Marks’ Encyclopedia notes that ptcha was “well received by most of the first generation of American Jews to be brought up on the dish” and was served at weddings. However, Lynn Jawitz of Long Island, a second-generation American who grew up eating ptcha, laments that her Galicia-born grandmother made the dish constantly. Her bubbe spent her life cooking it not out of celebration but out of utility. “They had tough, tough times during the Depression,” Jawitz recalled. “When you’re taking these bones and making stuff out of them, it just sort of shows that maybe you couldn’t afford the meat.”
Judy Bart Kancigor calls ptcha “standard shtetl fare” in her 2007 book Cooking Jewish: “My friend Marci Klein thinks good [ptcha] must be covered with a thin film of soot, as her mother always cooled it on the fire escape.”
Rose Levy Beranbaum, award-winning author of The Cake Bible, told me via email about her memories of ptcha. Although her Russian émigré grandmother served it to her uncle, who loved the dish, she wrote: “I would never have dreamed of touching it.” Still, Beranbaum includes a ptcha recipe in her 1994 book Rose’s Melting Pot and states that this meal, developed by Jews who “could not afford more expensive cuts of meat,” was also a “truly ethnic delicacy, a sort of Slavic/Jewish soul food.”
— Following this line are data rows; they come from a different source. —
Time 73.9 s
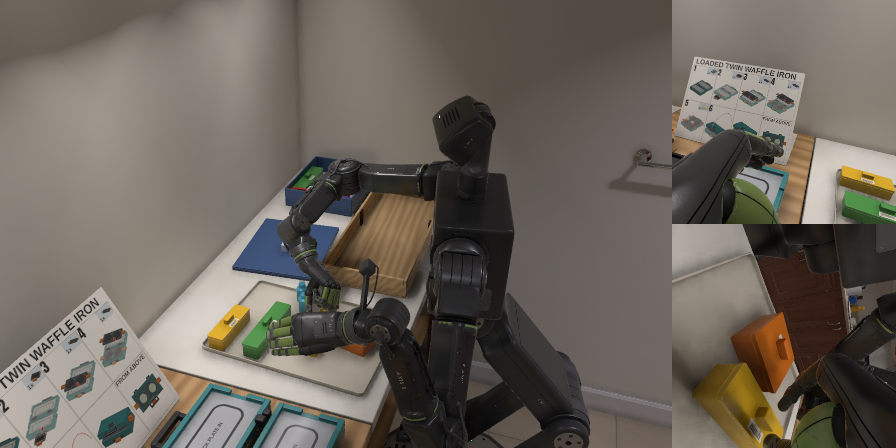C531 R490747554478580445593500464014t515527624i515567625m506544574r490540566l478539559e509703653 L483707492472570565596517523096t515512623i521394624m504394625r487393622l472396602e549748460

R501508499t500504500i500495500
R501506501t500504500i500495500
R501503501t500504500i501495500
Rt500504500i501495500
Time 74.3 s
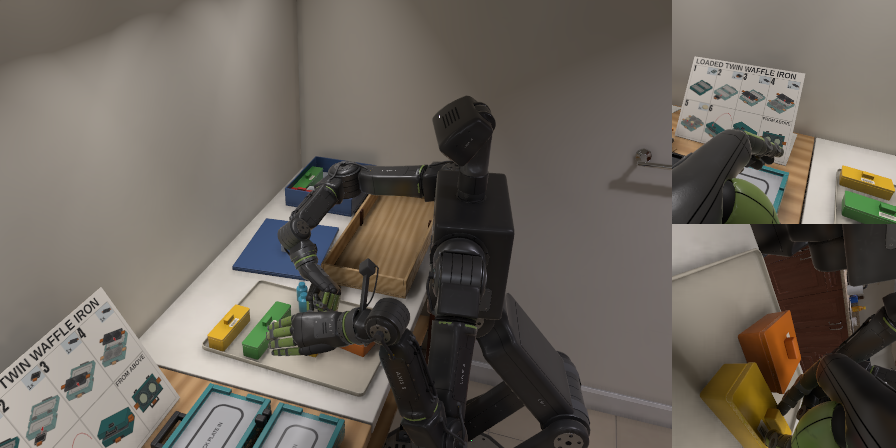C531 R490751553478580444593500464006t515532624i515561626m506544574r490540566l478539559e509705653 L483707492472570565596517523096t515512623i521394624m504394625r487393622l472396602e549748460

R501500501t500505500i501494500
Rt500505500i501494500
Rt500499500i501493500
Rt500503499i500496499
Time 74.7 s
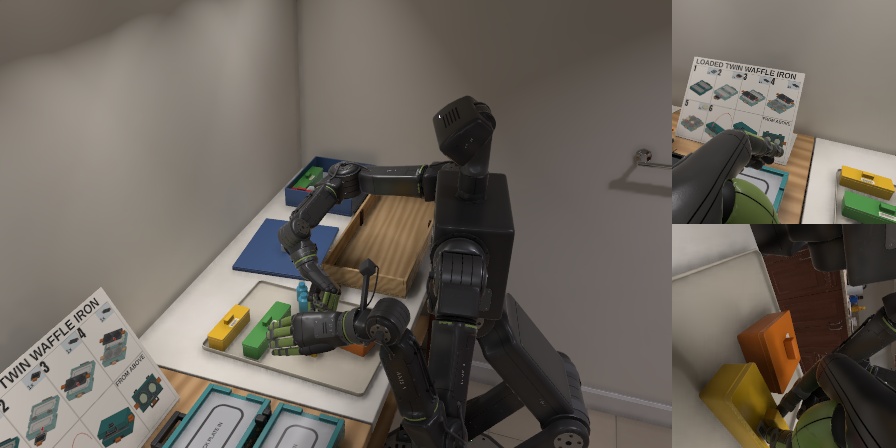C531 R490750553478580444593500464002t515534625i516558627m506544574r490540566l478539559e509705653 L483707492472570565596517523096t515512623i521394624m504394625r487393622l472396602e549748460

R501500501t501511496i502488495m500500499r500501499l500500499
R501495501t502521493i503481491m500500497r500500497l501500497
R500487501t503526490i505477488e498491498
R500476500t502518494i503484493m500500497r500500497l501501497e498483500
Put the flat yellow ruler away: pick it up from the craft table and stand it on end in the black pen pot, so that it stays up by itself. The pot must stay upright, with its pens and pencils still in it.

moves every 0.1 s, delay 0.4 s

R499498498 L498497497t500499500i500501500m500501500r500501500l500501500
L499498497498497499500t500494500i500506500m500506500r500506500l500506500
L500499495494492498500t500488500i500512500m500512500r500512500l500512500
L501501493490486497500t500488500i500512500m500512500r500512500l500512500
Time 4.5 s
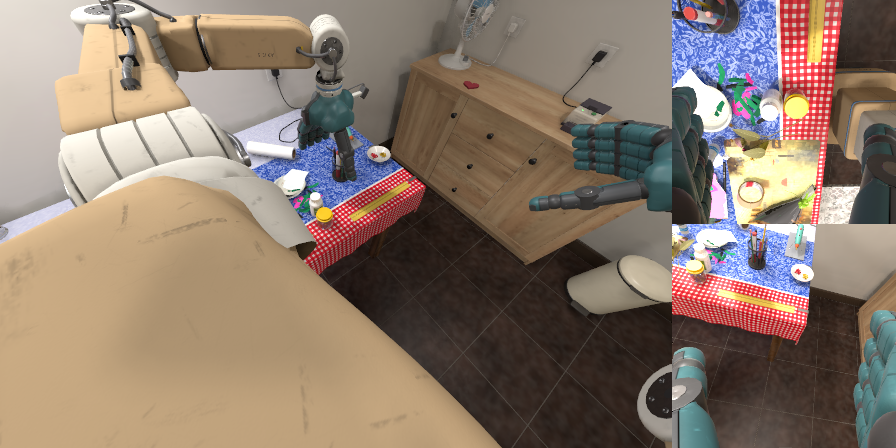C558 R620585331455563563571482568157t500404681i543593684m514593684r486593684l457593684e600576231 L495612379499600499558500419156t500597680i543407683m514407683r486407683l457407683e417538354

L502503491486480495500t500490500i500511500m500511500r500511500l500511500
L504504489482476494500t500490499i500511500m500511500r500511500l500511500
Lebewohl, who as a toddler immigrated to the United States with his family after World War II from a displaced-persons camp in Italy, recalls being raised on the savory jelly. “My mother made ptcha all the time, and I developed a taste for it for that reason,” he said, which is why he still includes it on his eatery’s menu. “It’s the type of food that you come in to eat that reminds you of home, that reminds you of what your mothers and grandmothers used to make.”
However, the demand for ptcha is slowly declining. Lebewohl said. “I’m 63 years old, and the people who normally eat it call me ‘Hey, sonny!’ ‘Hey, kid!’ That gives you an idea of the age of the people who eat it.” He remembers one elderly woman who, up until about 10 years ago, would call the restaurant every year to order a tray of ptcha for her husband’s birthday. “And then, all of a sudden, she stopped calling,” he said. As long as ptcha remains a relic of the turn of the century, the Depression, and the Lower East Side shtetls, it will pass on at the same rate as its mostly elderly fans.
So, is there any way to bolster ptcha for the younger generation? Beranbaum had one idea: “What with all the garlic and wonderful chewy morsels, perhaps the best way to get people interested is to change the name to something more appealing. It is not that dissimilar to various gelatin-based recipes that come from other European countries such as France [which has] oeuf en gelée.”
Alain Cohen, owner of Los Angeles’ Got Kosher, notes that his “old school” Tunisian dishes with calf’s foot, such as t’fina camounia, now court “a crowd of American fans [who] like to explore new dishes.” Beranbaum and Cohen suggest that, in order to preserve ptcha, restaurateurs must rebrand the dish for foodies in search of the luxurious and exotic.
After all this talk about ptcha, it’s time for me to try some—for the first time. As I sit on a midnight-blue barstool at the 2nd Avenue Deli’s counter, I slice into the bizarre, obscure appetizer that I’ve been researching for weeks. I take a bite, and as the garlicky gelatin hits my tongue, I’m surprised that it’s not the unappetizing peasant dish I was expecting. I had assumed that ptcha would be as musty as the 1890 copy of Aunt Babette’s Cook Book. Instead, it is savory and sour and satisfyingly mushy. With its neat appearance, its translucent amber hue, and its settled flecks of meat, it looks not unlike an odd gem, luminous and undiscovered.